Motorway Stud Lights With Spike Price
The following reasons were also presented in October 2007 by the U.S. Department of Transportation in “Minimum Reflective Intensity of Solar Studs to Satisfy Night Driving Vision Standards.”
The following reasons were also presented in October 2007 by the U.S. Department of Transportation in “Minimum Reflective Intensity of Solar Studs to Satisfy Night Driving Vision Standards.”
(1)If the vehicle is traveling at 112.7 km/h at night and the driver has four seconds to react, the Solar Studs must be greater than 125.3 m, and driver identification is necessary. In order for hot-mix marks to comply with this specification, drivers must be able to see them from 125.3 meters away.
(2) Solar Studs are intended to provide driving safety guidance because the majority of road markings are unreliable (non-reflective) in wet evenings. Since Solar Studs have significant reflecting effects in rainy nights, they can lower the minimum of thermal mixing markings. luminous demands
(3) The minimum reflecting intensity requirements for hot-mixed marking lines can be lowered by roughly 45% if Solar Studs are added.
(4) In New York, USA, the installation of Solar Studs decreased the accident rate on wet nights by about 24%.
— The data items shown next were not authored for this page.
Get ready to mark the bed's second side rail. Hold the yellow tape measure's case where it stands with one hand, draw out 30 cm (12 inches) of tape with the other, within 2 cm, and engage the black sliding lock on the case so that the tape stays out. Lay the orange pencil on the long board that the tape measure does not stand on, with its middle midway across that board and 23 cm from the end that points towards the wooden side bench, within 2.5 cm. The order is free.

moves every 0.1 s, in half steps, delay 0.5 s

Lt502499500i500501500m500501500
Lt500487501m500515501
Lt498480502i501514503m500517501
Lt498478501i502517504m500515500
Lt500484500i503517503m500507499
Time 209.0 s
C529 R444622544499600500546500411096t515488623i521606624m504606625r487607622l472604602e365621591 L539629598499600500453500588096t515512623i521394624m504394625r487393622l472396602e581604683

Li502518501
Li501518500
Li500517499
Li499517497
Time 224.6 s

We can infer the following from the information given by the aforementioned examples: Solar Studs‘ superior reflecting and auxiliary functions can give drivers a longer reaction time and better visual effects when driving at night, which can help and enhance Solar Studs. For Studs, a Bootstrap feature. Traffic accidents are far less common thanks to markings. A traffic safety expert from the renowned road stud maker Simsonite, Sidney A. Heenan, updated the original cat’s eye Solar Studs in 1964 and created a “square plastic,” which has been used since the British Percy Shaw devised the “cat’s eye” in 1933. The early cat’s-eye reflectors were supplanted by “Sun Studs” as the most popular road spikes globally.